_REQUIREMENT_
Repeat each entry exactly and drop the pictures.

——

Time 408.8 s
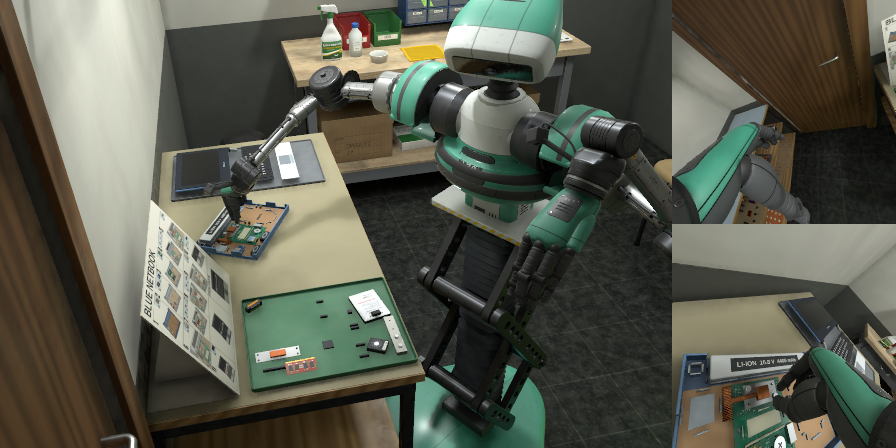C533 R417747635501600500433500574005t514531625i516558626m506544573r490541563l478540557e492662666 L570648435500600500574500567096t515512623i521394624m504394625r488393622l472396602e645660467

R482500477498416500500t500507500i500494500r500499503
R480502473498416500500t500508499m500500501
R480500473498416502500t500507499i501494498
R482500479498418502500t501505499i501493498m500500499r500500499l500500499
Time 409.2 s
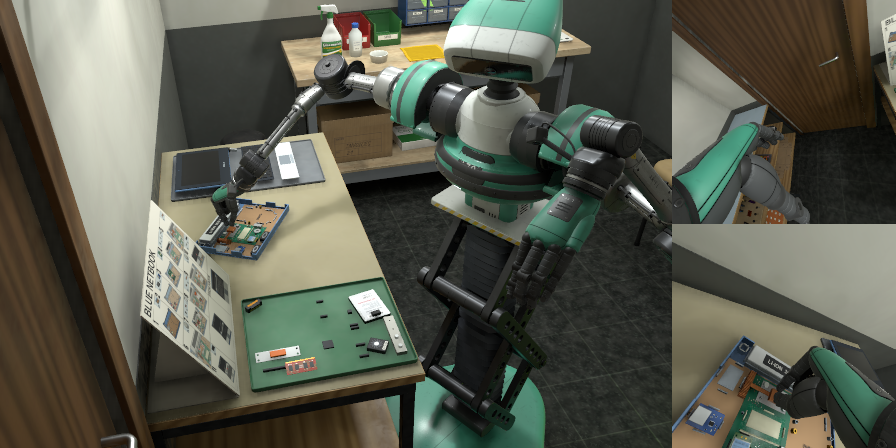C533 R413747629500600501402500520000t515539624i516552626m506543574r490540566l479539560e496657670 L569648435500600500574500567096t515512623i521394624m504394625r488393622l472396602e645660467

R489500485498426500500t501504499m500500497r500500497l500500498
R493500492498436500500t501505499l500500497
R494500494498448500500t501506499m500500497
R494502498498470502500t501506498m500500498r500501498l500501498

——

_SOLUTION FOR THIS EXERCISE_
Time 408.8 s
C533 R417747635501600500433500574005t514531625i516558626m506544573r490541563l478540557e492662666 L570648435500600500574500567096t515512623i521394624m504394625r488393622l472396602e645660467

R482500477498416500500t500507500i500494500r500499503
R480502473498416500500t500508499m500500501
R480500473498416502500t500507499i501494498
R482500479498418502500t501505499i501493498m500500499r500500499l500500499
Time 409.2 s
C533 R413747629500600501402500520000t515539624i516552626m506543574r490540566l479539560e496657670 L569648435500600500574500567096t515512623i521394624m504394625r488393622l472396602e645660467

R489500485498426500500t501504499m500500497r500500497l500500498
R493500492498436500500t501505499l500500497
R494500494498448500500t501506499m500500497
R494502498498470502500t501506498m500500498r500501498l500501498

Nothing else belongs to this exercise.